Sunday, May 11, 2025

Mozart, Loggins-Hull, and Prokofiev at Severance

The 2024-2025 Cleveland Orchestra season is nearing its end.  Music Director Franz Welser-Möst led the orchestra in a typical program which balanced an established older work with a brand-new piece, and an unfamiliar older work.

The concert began with Mozart’s Symphony No. 40 in G minor, K. 550.  Welser-Möst has led several Mozart symphonies over the past 23 years of his tenure here, but this is the first time I’ve heard him in K. 550, a work I know well.  Mozart is quietly revolutionary here: the piece opens not with the “sit up and pay attention” chord that was common with the time, but a quiet and very brief pulsing passage which leads directly to the main theme; in the finale, Mozart introduces a transitional passage which includes 11 of the 12-note chromatic scale, with the note of G (the home key of the work) left out – a technique which is prescient of Arnold Schoenberg.  Welser-Möst used a reduced complement of strings which made it easier for the winds to be heard.  The conductor’s tempi, phrasing, balance, and pacing were just right.  The only thing which detracted from my enjoyment was a small group of audience members who applauded after the first and second movements.  For years, I have considered Mozart’s last Symphony, No. 41 in C major, K. 551, as my favorite by that composer.  But Welser-Möst may have changed my mind and allegiance to K. 550. 

The next work was a new piece receiving its world premiere this weekend: Allison Loggins-Hull’s Grit. Grace. Glory.  This work is optimistic, broadly tonal, and filled with the spirit of, well, Cleveland.  The opening movement, titled Steel, pulsed with dynamic energy.  Shoreline Shadows, the second movement, stepped back a bit and had moments of reflection – I felt as if I was enjoying a tranquil day on the shores of Lake Erie.  The third movement, Quip, was self-deprecatingly playful in the way one often hears in a Haydn menuet or finale.  The finale, Ode, was suffused with the spirit of memories before segueing into a “Rock and Roll” section which concluded the piece.  It’s encouraging to hear music which leaves the audience enthused, as they were here, instead of baffled.

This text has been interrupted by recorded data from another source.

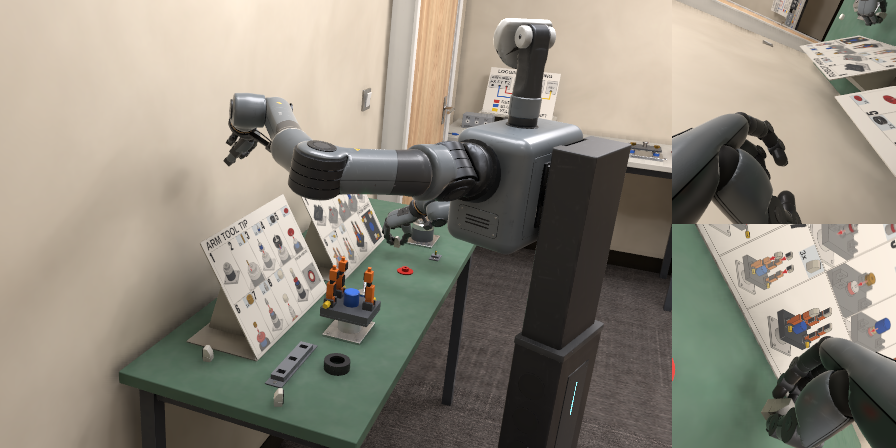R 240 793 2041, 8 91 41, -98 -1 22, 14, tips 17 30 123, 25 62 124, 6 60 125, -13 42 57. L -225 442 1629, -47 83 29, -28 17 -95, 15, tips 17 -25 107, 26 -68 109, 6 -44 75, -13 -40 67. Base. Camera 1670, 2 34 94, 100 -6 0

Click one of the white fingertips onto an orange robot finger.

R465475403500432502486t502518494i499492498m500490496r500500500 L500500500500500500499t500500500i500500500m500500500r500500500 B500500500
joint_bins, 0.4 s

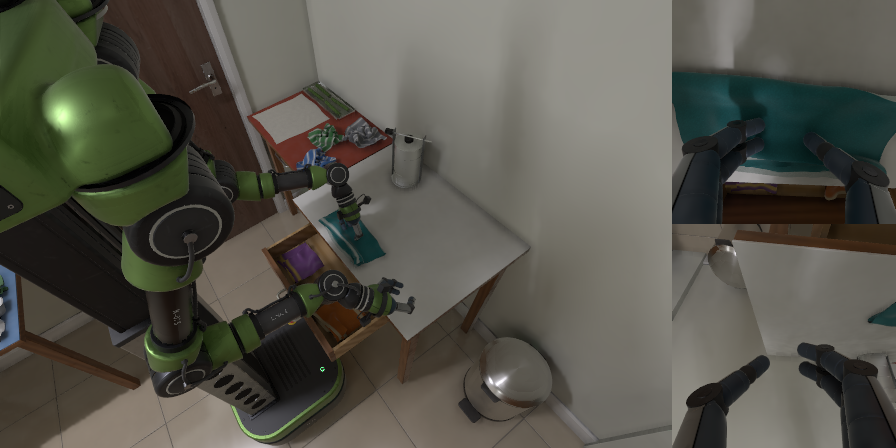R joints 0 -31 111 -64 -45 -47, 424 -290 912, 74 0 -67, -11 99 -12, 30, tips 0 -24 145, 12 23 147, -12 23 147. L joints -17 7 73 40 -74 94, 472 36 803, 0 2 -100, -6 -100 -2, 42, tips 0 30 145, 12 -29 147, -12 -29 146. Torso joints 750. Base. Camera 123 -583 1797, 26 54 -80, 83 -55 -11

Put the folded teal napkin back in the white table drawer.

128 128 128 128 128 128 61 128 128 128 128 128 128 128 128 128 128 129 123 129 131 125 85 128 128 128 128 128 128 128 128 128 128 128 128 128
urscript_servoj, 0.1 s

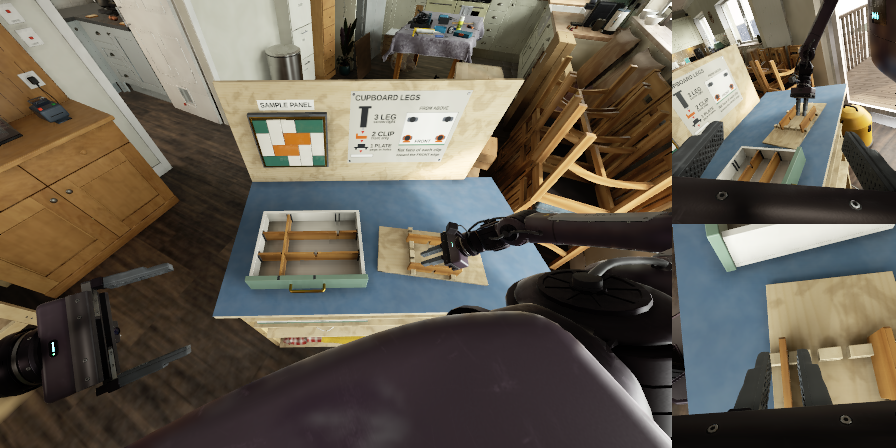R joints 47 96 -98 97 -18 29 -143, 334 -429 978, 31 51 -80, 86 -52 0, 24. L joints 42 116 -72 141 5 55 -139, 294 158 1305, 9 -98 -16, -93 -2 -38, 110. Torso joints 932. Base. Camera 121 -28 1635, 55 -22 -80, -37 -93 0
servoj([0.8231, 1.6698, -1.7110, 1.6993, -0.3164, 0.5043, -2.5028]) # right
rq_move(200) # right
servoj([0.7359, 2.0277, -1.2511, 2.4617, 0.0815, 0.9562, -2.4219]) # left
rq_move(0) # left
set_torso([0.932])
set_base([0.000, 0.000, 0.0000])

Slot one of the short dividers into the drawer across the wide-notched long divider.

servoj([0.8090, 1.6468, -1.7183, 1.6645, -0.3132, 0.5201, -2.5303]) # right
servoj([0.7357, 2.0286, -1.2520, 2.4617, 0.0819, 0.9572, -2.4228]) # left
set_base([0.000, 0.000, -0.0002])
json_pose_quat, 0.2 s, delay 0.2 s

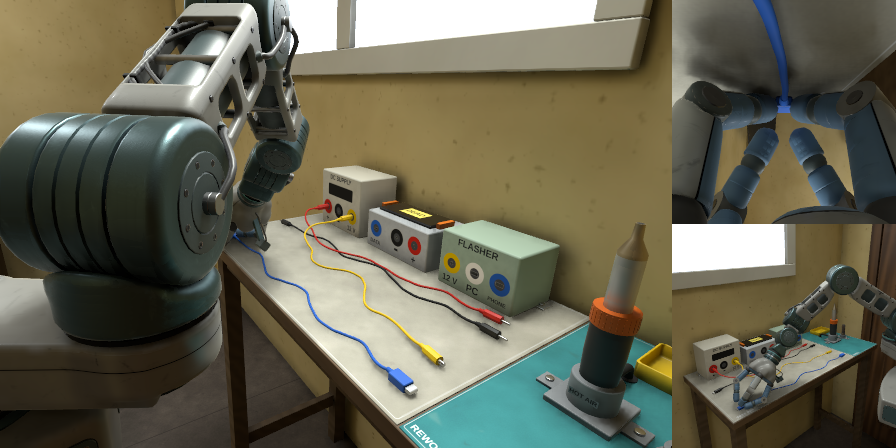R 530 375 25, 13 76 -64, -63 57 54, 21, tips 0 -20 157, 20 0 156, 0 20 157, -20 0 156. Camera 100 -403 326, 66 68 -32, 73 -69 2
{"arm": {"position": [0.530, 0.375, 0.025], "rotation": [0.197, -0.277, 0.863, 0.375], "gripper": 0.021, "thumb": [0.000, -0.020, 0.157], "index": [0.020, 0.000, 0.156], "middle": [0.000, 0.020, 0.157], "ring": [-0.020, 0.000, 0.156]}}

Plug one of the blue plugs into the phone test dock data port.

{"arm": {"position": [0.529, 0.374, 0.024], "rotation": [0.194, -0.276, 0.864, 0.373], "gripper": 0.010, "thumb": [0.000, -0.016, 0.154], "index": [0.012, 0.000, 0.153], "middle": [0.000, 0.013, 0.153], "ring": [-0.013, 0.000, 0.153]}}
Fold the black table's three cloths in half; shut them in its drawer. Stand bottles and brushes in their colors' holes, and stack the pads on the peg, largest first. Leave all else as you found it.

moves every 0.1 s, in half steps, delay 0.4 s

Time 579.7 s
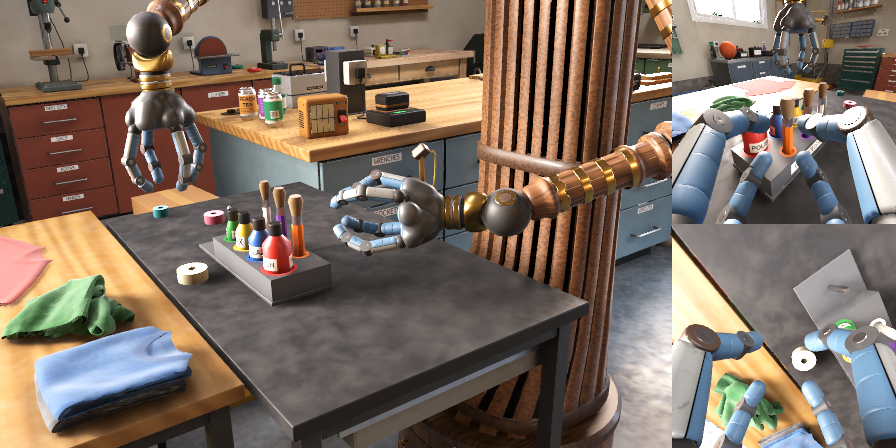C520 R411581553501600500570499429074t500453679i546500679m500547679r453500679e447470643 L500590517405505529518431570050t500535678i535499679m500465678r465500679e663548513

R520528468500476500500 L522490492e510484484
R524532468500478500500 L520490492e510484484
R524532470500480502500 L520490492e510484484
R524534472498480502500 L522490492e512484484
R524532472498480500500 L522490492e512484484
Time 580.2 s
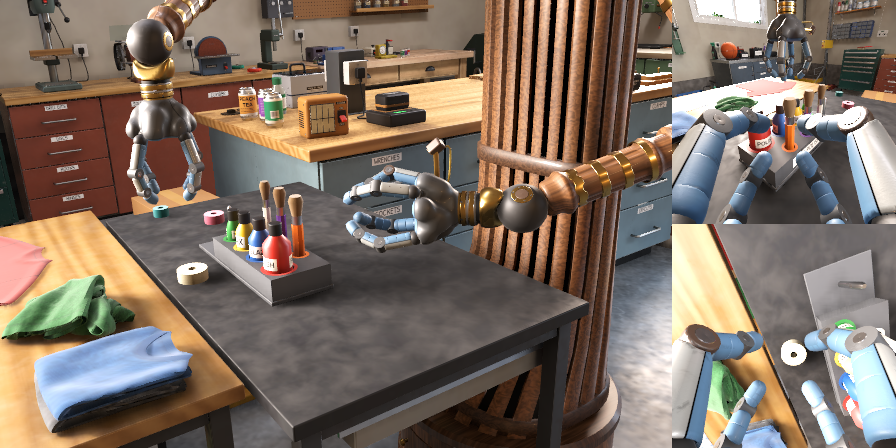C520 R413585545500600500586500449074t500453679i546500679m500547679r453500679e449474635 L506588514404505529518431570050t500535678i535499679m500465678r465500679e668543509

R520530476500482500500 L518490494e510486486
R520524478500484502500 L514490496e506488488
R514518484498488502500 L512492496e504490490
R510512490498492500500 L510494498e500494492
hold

Allison Loggins-Hull acknowledges the ovation after the performance.

The last work on this weekend’s program was the revised version of Prokofiev’s Symphony No. 4, which, interestingly, was included on another program two years ago that also included a premiere of a work by Loggins-Hull.  Welser-Möst’s interpretation of the work appears to have changed a bit: the outer movements were broader last night than in 2023.  The central movements just seemed, well, uninteresting.  My conclusion leaving the concert was the exact opposite as two years ago – aside from the opening movement it’s one of the weakest works of Prokofiev I’ve ever encountered.  This may simply be a reflection of my status last night, as I was tired and recovering an exhausting week that included a recent vaccination.  However, the fact that the work has not crossed my mind over the past two years refutes that supposition.